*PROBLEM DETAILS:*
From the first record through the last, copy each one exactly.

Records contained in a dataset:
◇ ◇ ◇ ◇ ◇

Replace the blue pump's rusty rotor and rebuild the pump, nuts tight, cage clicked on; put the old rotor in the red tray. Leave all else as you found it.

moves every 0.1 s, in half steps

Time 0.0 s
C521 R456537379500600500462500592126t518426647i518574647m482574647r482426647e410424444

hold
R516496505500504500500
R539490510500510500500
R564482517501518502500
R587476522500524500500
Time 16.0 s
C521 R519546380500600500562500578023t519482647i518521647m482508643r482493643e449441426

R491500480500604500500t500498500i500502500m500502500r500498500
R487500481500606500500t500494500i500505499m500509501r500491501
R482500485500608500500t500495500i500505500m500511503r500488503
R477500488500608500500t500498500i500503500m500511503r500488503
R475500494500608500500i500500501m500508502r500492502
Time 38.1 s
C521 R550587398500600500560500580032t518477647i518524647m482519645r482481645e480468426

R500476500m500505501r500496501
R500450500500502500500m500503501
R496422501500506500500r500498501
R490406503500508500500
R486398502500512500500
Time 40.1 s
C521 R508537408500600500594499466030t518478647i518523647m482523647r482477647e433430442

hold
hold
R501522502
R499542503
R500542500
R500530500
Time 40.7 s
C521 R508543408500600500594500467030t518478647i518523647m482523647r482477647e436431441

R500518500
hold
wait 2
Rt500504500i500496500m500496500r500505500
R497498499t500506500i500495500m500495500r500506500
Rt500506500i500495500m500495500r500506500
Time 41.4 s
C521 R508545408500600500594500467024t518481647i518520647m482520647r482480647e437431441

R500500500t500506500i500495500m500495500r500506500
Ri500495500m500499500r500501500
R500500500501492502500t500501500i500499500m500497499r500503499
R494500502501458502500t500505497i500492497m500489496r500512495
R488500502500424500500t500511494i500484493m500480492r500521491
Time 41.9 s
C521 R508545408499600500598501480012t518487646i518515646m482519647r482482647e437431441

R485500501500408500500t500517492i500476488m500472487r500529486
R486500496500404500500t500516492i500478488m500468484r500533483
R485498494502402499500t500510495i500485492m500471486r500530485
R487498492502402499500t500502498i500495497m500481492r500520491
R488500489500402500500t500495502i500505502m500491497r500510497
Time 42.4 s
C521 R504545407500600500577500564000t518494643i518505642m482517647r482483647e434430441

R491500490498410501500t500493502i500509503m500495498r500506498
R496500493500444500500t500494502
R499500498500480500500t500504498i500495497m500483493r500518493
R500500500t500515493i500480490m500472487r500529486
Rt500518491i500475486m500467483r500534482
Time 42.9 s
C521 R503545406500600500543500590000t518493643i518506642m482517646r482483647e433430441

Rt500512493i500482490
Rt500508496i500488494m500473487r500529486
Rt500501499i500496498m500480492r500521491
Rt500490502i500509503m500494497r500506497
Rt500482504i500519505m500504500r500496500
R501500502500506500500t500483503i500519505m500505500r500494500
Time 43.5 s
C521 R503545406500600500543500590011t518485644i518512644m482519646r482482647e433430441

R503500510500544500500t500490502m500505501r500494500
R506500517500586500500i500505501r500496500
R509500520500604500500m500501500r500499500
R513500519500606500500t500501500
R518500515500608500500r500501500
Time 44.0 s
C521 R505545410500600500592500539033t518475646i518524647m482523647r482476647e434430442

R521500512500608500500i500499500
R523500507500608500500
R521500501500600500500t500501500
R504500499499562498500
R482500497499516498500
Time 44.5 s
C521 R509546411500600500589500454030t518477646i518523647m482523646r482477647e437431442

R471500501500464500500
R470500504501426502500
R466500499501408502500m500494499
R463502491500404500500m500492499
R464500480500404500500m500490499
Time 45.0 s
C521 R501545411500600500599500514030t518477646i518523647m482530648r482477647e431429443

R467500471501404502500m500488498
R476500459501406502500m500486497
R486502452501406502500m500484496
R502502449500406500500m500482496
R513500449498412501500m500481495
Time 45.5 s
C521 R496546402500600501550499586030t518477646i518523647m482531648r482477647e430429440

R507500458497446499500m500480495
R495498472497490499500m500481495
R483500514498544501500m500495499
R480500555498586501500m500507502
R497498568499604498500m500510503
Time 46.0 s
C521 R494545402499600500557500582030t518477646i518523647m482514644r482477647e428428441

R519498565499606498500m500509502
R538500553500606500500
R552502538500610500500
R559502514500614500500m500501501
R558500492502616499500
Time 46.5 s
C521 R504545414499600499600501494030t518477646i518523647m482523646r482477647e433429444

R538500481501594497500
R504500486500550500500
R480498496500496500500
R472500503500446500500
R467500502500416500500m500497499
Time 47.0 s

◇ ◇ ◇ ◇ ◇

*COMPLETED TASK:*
Replace the blue pump's rusty rotor and rebuild the pump, nuts tight, cage clicked on; put the old rotor in the red tray. Leave all else as you found it.

moves every 0.1 s, in half steps

Time 0.0 s
C521 R456537379500600500462500592126t518426647i518574647m482574647r482426647e410424444

hold
R516496505500504500500
R539490510500510500500
R564482517501518502500
R587476522500524500500
Time 16.0 s
C521 R519546380500600500562500578023t519482647i518521647m482508643r482493643e449441426

R491500480500604500500t500498500i500502500m500502500r500498500
R487500481500606500500t500494500i500505499m500509501r500491501
R482500485500608500500t500495500i500505500m500511503r500488503
R477500488500608500500t500498500i500503500m500511503r500488503
R475500494500608500500i500500501m500508502r500492502
Time 38.1 s
C521 R550587398500600500560500580032t518477647i518524647m482519645r482481645e480468426

R500476500m500505501r500496501
R500450500500502500500m500503501
R496422501500506500500r500498501
R490406503500508500500
R486398502500512500500
Time 40.1 s
C521 R508537408500600500594499466030t518478647i518523647m482523647r482477647e433430442

hold
hold
R501522502
R499542503
R500542500
R500530500
Time 40.7 s
C521 R508543408500600500594500467030t518478647i518523647m482523647r482477647e436431441

R500518500
hold
wait 2
Rt500504500i500496500m500496500r500505500
R497498499t500506500i500495500m500495500r500506500
Rt500506500i500495500m500495500r500506500
Time 41.4 s
C521 R508545408500600500594500467024t518481647i518520647m482520647r482480647e437431441

R500500500t500506500i500495500m500495500r500506500
Ri500495500m500499500r500501500
R500500500501492502500t500501500i500499500m500497499r500503499
R494500502501458502500t500505497i500492497m500489496r500512495
R488500502500424500500t500511494i500484493m500480492r500521491
Time 41.9 s
C521 R508545408499600500598501480012t518487646i518515646m482519647r482482647e437431441

R485500501500408500500t500517492i500476488m500472487r500529486
R486500496500404500500t500516492i500478488m500468484r500533483
R485498494502402499500t500510495i500485492m500471486r500530485
R487498492502402499500t500502498i500495497m500481492r500520491
R488500489500402500500t500495502i500505502m500491497r500510497
Time 42.4 s
C521 R504545407500600500577500564000t518494643i518505642m482517647r482483647e434430441

R491500490498410501500t500493502i500509503m500495498r500506498
R496500493500444500500t500494502
R499500498500480500500t500504498i500495497m500483493r500518493
R500500500t500515493i500480490m500472487r500529486
Rt500518491i500475486m500467483r500534482
Time 42.9 s
C521 R503545406500600500543500590000t518493643i518506642m482517646r482483647e433430441

Rt500512493i500482490
Rt500508496i500488494m500473487r500529486
Rt500501499i500496498m500480492r500521491
Rt500490502i500509503m500494497r500506497
Rt500482504i500519505m500504500r500496500
R501500502500506500500t500483503i500519505m500505500r500494500
Time 43.5 s
C521 R503545406500600500543500590011t518485644i518512644m482519646r482482647e433430441

R503500510500544500500t500490502m500505501r500494500
R506500517500586500500i500505501r500496500
R509500520500604500500m500501500r500499500
R513500519500606500500t500501500
R518500515500608500500r500501500
Time 44.0 s
C521 R505545410500600500592500539033t518475646i518524647m482523647r482476647e434430442

R521500512500608500500i500499500
R523500507500608500500
R521500501500600500500t500501500
R504500499499562498500
R482500497499516498500
Time 44.5 s
C521 R509546411500600500589500454030t518477646i518523647m482523646r482477647e437431442

R471500501500464500500
R470500504501426502500
R466500499501408502500m500494499
R463502491500404500500m500492499
R464500480500404500500m500490499
Time 45.0 s
C521 R501545411500600500599500514030t518477646i518523647m482530648r482477647e431429443

R467500471501404502500m500488498
R476500459501406502500m500486497
R486502452501406502500m500484496
R502502449500406500500m500482496
R513500449498412501500m500481495
Time 45.5 s
C521 R496546402500600501550499586030t518477646i518523647m482531648r482477647e430429440

R507500458497446499500m500480495
R495498472497490499500m500481495
R483500514498544501500m500495499
R480500555498586501500m500507502
R497498568499604498500m500510503
Time 46.0 s
C521 R494545402499600500557500582030t518477646i518523647m482514644r482477647e428428441

R519498565499606498500m500509502
R538500553500606500500
R552502538500610500500
R559502514500614500500m500501501
R558500492502616499500
Time 46.5 s
C521 R504545414499600499600501494030t518477646i518523647m482523646r482477647e433429444

R538500481501594497500
R504500486500550500500
R480498496500496500500
R472500503500446500500
R467500502500416500500m500497499
Time 47.0 s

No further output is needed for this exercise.